Error when installing Flannel with kubectl apply -f https://github.com/coreos/flannel/raw/master/Documentation/kube-flannel.yml:

$ kubectl -n kube-system describe pod kube-flannel-ds-rgzpn
E0304 04:04:44.958281       1 main.go:292] Error registering network: failed to acquire lease: node "<NODE_HOSTNAME>" pod cidr not assigned

Solution:

  • Kubernetes was not installed with a Pod network CIDR assigned. For kubeadm, uninstall the cluster and reinstall with the argument: kubeadm --pod-network-cidr=10.244.0.0/16.

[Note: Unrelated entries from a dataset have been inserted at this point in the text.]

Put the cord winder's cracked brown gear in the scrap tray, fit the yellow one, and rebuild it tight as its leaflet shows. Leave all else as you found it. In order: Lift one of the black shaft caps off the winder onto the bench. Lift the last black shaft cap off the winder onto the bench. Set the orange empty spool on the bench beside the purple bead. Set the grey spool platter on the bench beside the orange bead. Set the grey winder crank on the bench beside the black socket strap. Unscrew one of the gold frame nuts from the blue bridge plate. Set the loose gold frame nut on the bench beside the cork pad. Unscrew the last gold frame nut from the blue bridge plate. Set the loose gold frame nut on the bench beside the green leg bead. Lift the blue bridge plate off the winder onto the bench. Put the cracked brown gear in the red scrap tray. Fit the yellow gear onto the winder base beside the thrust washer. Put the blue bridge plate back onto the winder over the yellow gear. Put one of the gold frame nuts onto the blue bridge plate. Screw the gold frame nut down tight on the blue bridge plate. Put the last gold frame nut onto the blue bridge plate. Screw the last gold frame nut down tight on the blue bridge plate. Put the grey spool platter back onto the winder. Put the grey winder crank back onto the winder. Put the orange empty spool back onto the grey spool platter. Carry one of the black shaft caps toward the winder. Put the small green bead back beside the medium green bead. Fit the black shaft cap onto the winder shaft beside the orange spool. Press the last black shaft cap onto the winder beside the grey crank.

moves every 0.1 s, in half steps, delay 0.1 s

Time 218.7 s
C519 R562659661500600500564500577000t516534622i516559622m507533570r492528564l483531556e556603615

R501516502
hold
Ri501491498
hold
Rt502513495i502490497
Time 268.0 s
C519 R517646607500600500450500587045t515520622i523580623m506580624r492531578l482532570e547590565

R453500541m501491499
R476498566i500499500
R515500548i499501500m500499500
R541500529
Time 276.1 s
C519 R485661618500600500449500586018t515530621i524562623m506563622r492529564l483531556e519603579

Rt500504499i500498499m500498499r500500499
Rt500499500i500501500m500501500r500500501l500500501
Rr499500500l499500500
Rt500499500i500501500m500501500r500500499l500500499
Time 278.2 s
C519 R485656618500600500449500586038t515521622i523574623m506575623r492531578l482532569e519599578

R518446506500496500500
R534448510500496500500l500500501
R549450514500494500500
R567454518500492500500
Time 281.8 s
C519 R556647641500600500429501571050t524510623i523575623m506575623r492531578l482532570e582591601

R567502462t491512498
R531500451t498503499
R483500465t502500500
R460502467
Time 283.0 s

CoreDNS container is stuck in the STATUS of ContainerCreating with the error message failed to find plugin "<PLUGIN>" in path [<PATH>].

$ kubectl -n kube-system describe pod coredns-f9fd979d6-cr7p6
  Warning  FailedCreatePodSandBox  69s (x17 over 4m40s)  kubelet            (combined from similar events): Failed to create pod sandbox: rpc error: code = Unknown desc = failed to setup network for sandbox "76c5c21331dd5998d9a6efd5ac6d74c45b10386db7d34555c7e0f22f5969ee13": failed to find plugin "loopback" in path [/usr/lib/cni]

Solutions:

  • The CNI plugins might be installed to a different path such as /opt/cni/bin/ instead of /usr/lib/cni/. Run this command to create a symlink to it: ln -s /opt/cni/bin /usr/lib/cni.

  • If the CNI plugins are missing from the system, then download the source code, compile the plugins, and then copy them to the correct directory. [52]

    $ git clone https://github.com/containernetworking/plugins.git
    $ cd plugins
    $ ./build_linux.sh
    $ sudo mkdir -p /usr/lib/cni/ # Or use '/opt/cni/bin/'.
    $ sudo cp ./bin/* /usr/lib/cni/
    

CoreDNS container is stuck in STATUS of ContainerCreating with the error message error getting ClusterInformation: connection is unauthorized: Unauthorized:

$ kubectl -n kube-system describe pod coredns-f9fd979d6-72lh2
  Warning  FailedCreatePodSandBox  3m3s (x17 over 6m33s)  kubelet            (combined from similar events): Failed to create pod sandbox: rpc error: code = Unknown desc = failed to setup network for sandbox "dcc4d29a213211977d0aa11195980a11533d722cfcd9ef11cf7b1385ef9dde10": error getting ClusterInformation: connection is unauthorized: Unauthorized

Solution:

  • Calico/Canal or another CNI plugin was uninstalled. CNI plugins usually leave configuration files on the system. Manually delete those files.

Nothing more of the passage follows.